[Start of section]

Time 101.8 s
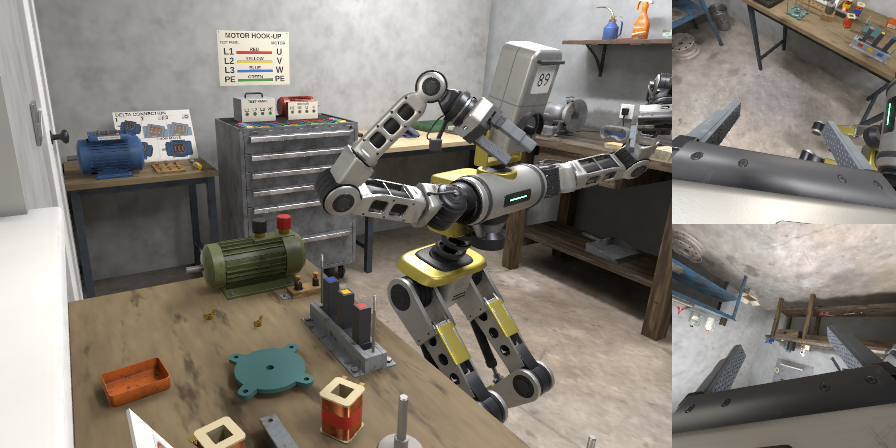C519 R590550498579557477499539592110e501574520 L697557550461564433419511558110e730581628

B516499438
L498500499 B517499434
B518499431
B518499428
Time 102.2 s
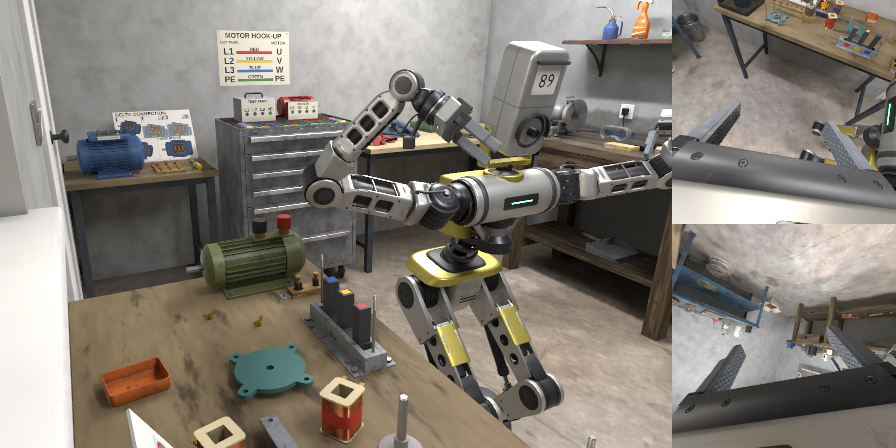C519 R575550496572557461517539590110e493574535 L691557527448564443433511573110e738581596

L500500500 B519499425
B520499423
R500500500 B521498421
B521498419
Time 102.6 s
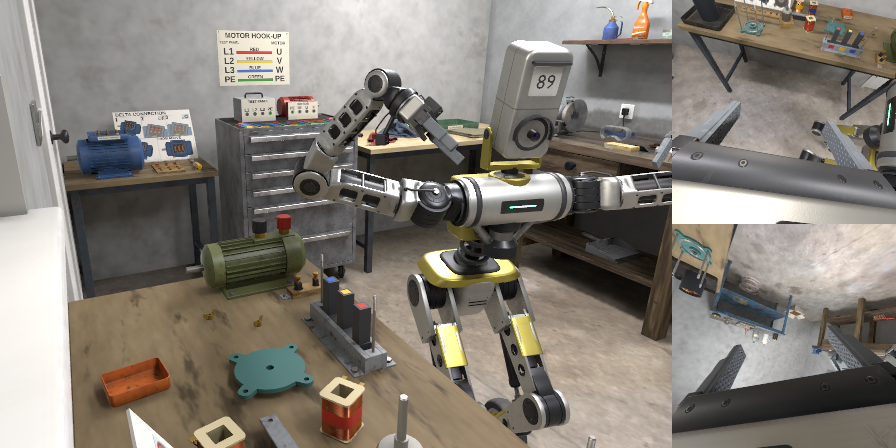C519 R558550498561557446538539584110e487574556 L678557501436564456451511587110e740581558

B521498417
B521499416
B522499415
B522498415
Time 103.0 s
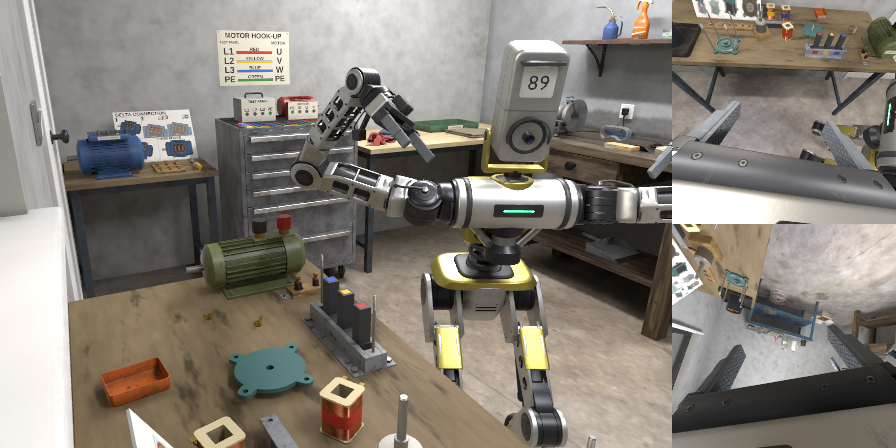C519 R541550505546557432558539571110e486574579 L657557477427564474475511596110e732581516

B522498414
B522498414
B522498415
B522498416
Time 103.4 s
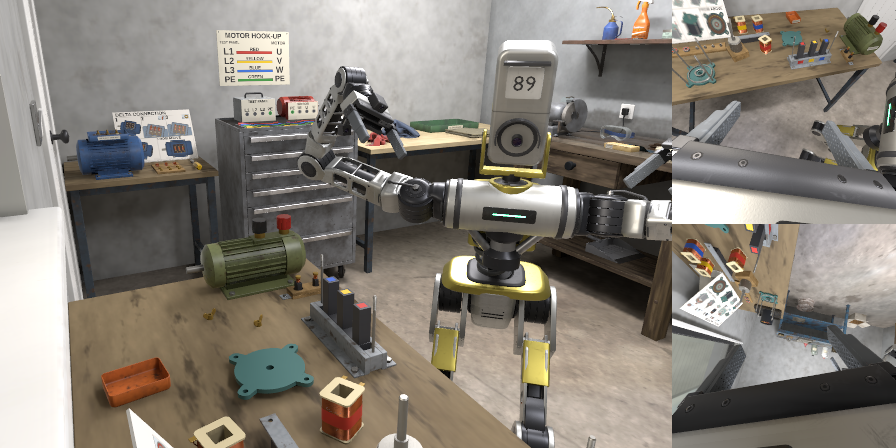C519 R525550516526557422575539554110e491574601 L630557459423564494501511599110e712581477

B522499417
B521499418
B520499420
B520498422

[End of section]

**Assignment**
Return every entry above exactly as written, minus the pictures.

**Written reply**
Time 101.8 s
C519 R590550498579557477499539592110e501574520 L697557550461564433419511558110e730581628

B516499438
L498500499 B517499434
B518499431
B518499428
Time 102.2 s
C519 R575550496572557461517539590110e493574535 L691557527448564443433511573110e738581596

L500500500 B519499425
B520499423
R500500500 B521498421
B521498419
Time 102.6 s
C519 R558550498561557446538539584110e487574556 L678557501436564456451511587110e740581558

B521498417
B521499416
B522499415
B522498415
Time 103.0 s
C519 R541550505546557432558539571110e486574579 L657557477427564474475511596110e732581516

B522498414
B522498414
B522498415
B522498416
Time 103.4 s
C519 R525550516526557422575539554110e491574601 L630557459423564494501511599110e712581477

B522499417
B521499418
B520499420
B520498422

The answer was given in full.